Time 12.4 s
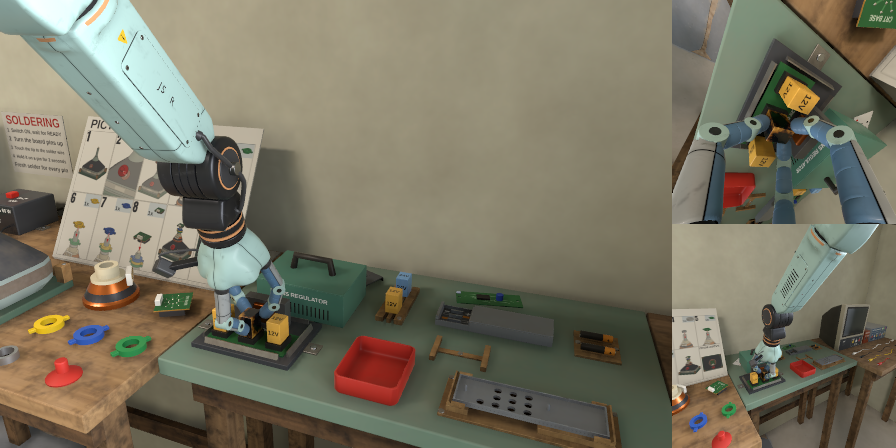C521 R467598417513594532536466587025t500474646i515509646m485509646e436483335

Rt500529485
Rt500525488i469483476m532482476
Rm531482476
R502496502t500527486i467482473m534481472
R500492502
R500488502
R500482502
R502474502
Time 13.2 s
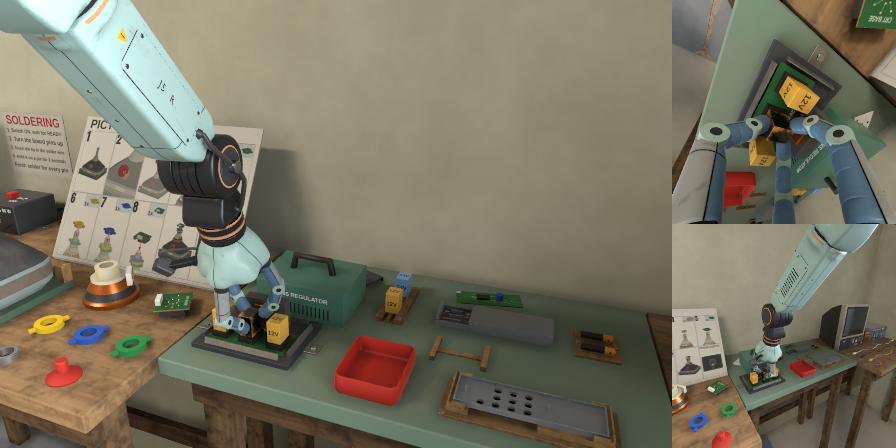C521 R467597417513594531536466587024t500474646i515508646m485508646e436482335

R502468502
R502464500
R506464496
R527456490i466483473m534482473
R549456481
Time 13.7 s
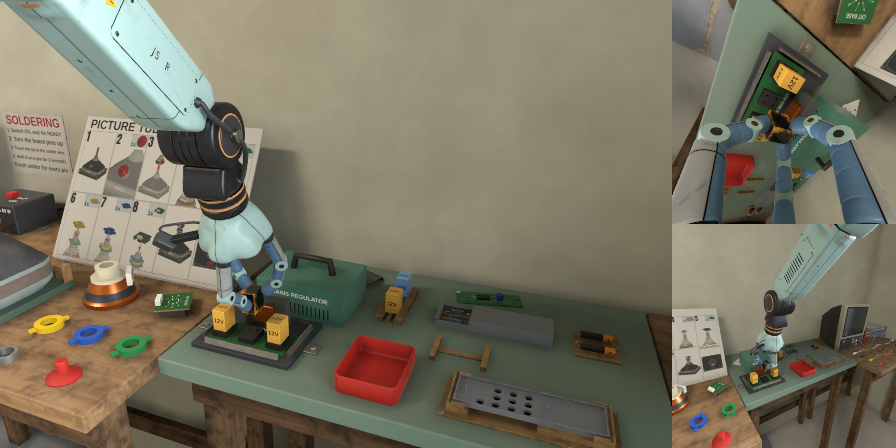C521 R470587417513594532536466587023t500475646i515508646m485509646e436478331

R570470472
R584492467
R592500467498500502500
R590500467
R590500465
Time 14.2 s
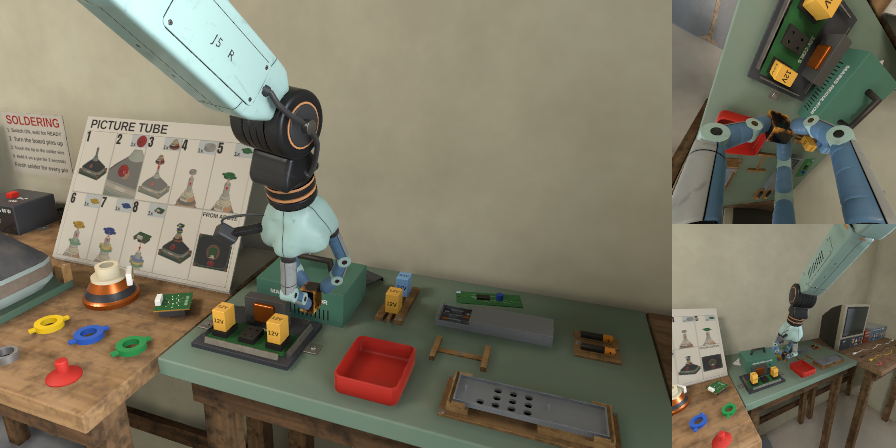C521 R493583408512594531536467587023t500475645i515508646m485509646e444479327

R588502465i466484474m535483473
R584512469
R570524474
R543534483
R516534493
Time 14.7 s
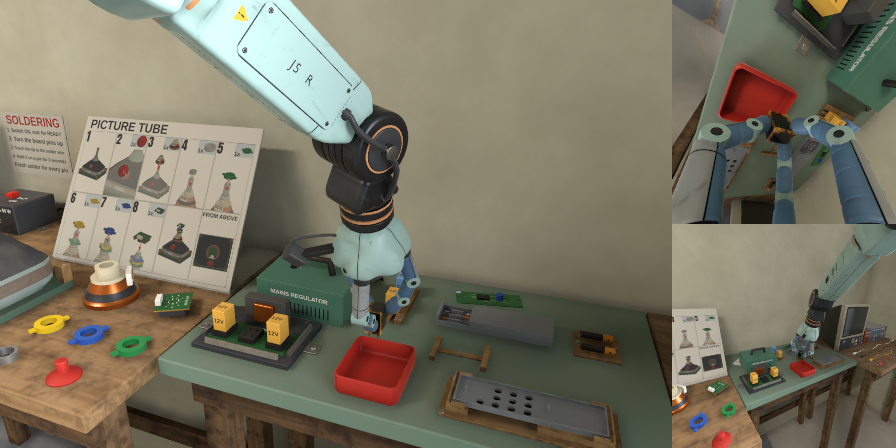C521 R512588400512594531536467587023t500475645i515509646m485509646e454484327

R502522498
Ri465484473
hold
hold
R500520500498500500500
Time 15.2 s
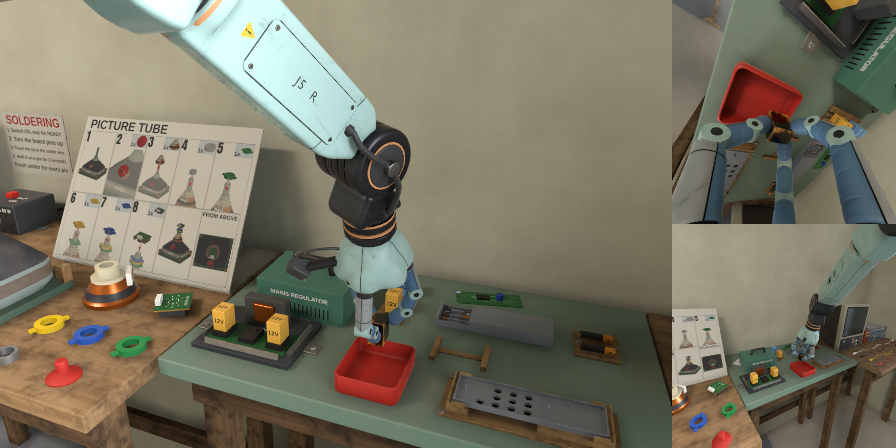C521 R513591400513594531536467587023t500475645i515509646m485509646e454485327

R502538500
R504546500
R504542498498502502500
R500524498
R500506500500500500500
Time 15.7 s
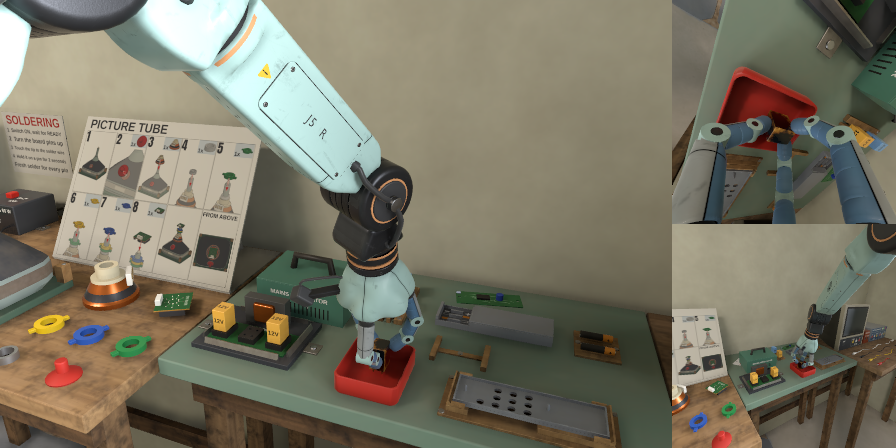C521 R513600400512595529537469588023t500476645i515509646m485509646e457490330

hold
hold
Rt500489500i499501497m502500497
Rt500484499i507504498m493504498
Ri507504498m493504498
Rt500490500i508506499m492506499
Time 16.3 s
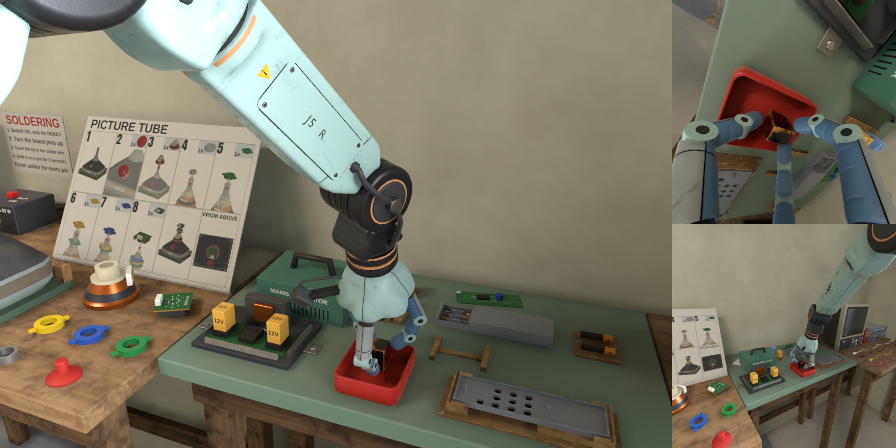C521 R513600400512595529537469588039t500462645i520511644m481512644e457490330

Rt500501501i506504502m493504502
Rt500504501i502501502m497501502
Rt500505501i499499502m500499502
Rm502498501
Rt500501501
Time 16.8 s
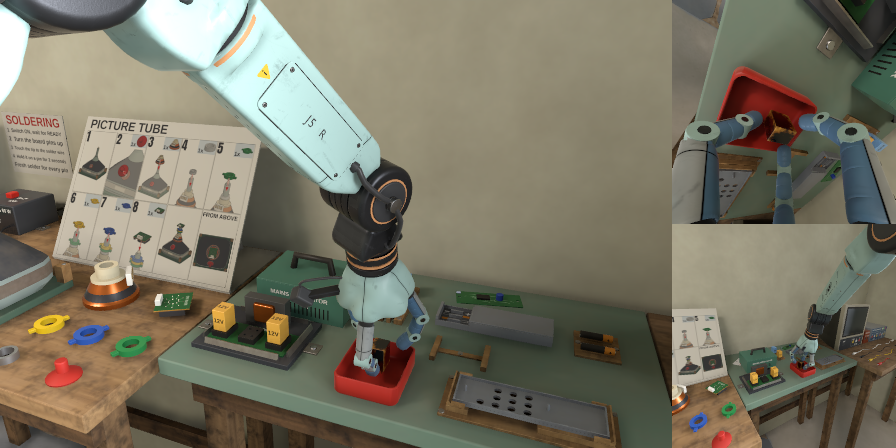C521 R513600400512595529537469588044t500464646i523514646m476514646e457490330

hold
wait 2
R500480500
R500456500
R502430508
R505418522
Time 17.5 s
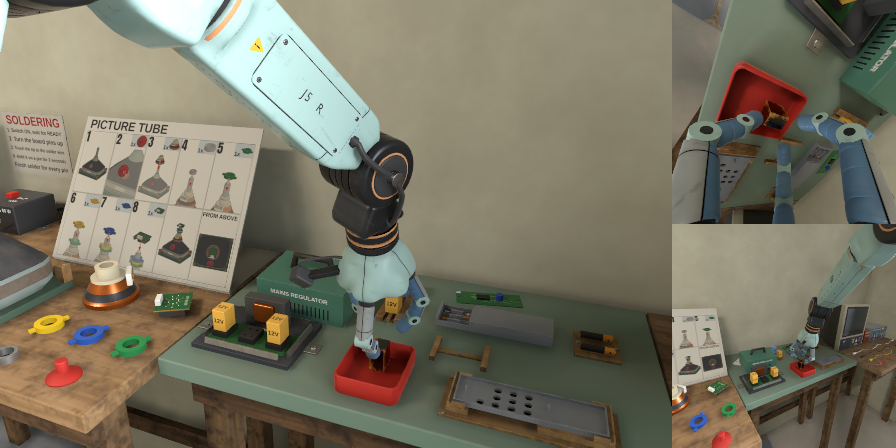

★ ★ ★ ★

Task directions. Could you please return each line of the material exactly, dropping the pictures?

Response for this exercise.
Time 12.4 s
C521 R467598417513594532536466587025t500474646i515509646m485509646e436483335

Rt500529485
Rt500525488i469483476m532482476
Rm531482476
R502496502t500527486i467482473m534481472
R500492502
R500488502
R500482502
R502474502
Time 13.2 s
C521 R467597417513594531536466587024t500474646i515508646m485508646e436482335

R502468502
R502464500
R506464496
R527456490i466483473m534482473
R549456481
Time 13.7 s
C521 R470587417513594532536466587023t500475646i515508646m485509646e436478331

R570470472
R584492467
R592500467498500502500
R590500467
R590500465
Time 14.2 s
C521 R493583408512594531536467587023t500475645i515508646m485509646e444479327

R588502465i466484474m535483473
R584512469
R570524474
R543534483
R516534493
Time 14.7 s
C521 R512588400512594531536467587023t500475645i515509646m485509646e454484327

R502522498
Ri465484473
hold
hold
R500520500498500500500
Time 15.2 s
C521 R513591400513594531536467587023t500475645i515509646m485509646e454485327

R502538500
R504546500
R504542498498502502500
R500524498
R500506500500500500500
Time 15.7 s
C521 R513600400512595529537469588023t500476645i515509646m485509646e457490330

hold
hold
Rt500489500i499501497m502500497
Rt500484499i507504498m493504498
Ri507504498m493504498
Rt500490500i508506499m492506499
Time 16.3 s
C521 R513600400512595529537469588039t500462645i520511644m481512644e457490330

Rt500501501i506504502m493504502
Rt500504501i502501502m497501502
Rt500505501i499499502m500499502
Rm502498501
Rt500501501
Time 16.8 s
C521 R513600400512595529537469588044t500464646i523514646m476514646e457490330

hold
wait 2
R500480500
R500456500
R502430508
R505418522
Time 17.5 s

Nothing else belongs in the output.